Oh, but that was as nothing compared to the way home. Picture, if you will, a T-intersection where... well, like this:
In the mornings, I have to turn left from A onto B; and C has no stop sign proceeding downhill onto A, so I have to come to a stop on the uphill slope and wait for the intersection to clear, then turn left. Doing this sort of thing with a manual transmission—without slipping back down the hill and crashing into the guy behind you—is a tricky skill to master, but it's one of those skills that, once honed, one can be justly proud of. Just like avoiding ending sentences with prepositions.
So anyway: on the way back, I have to turn right from B onto A, heading downhill.

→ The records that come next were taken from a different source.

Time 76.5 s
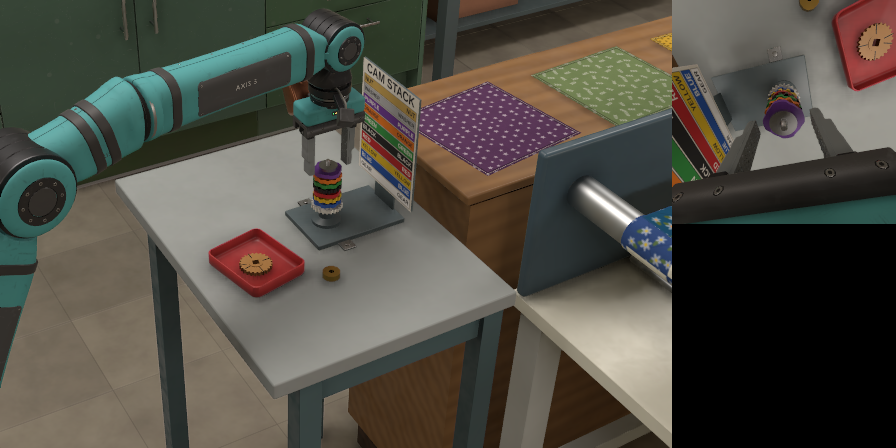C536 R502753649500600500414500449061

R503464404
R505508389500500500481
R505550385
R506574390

As I'm coming to the intersection, I hear some high-pitched honking that rises above my stereo for a second or two; I think it's probably just the song I'm listening to (I recently re-synced my car iPod, and it seems to have realized after rebooting that "shuffle" really means "shuffle everything, not just a subset of songs Brian is sick of by now", so now it's playing things at me that I don't know all that well, and might very well have things like car horns in them), and I proceed to the stop sign and look for traffic coming downhill from C. All seems clear.
As I turn right and head into the intersection, I notice something odd: there's two cars at the head of a long line at the stop sign on A, and the driver's doors on the first two of them are open. Now, bear in mind that it's dark, it's raining, and I'm staring into the glare of headlights for just a brief couple of seconds as I rotate through this intersection on my way down the hill; but in that brief time, I see what to my best approximation appears to be Santa Claus clambering out of Car #2. Red-faced, stocky guy on short bow legs, with an enormous white beard, waving his arms and stomping up the hill toward the guy in front of him. WHAT THE HELL YOU DOING?
And then I'm gone, and I can't see anything of the scene in my mirrors. I guess the guy in front is getting coal in his stocking this year. Or maybe a BMW with one of those hill-hold features.
One other regional observation before I close: arms extending out of drivers' windows to deposit cigarette ash? Everywhere. Even in pouring rain.
Oh, but those road plates are finally gone from the Tappan Zee Bridge. Truly a red-letter day, this, as now a half hour is shorn from the westbound commute in the absence of an unmoving thirty-mile jam-up across Westchester. It's downright enjoyable now.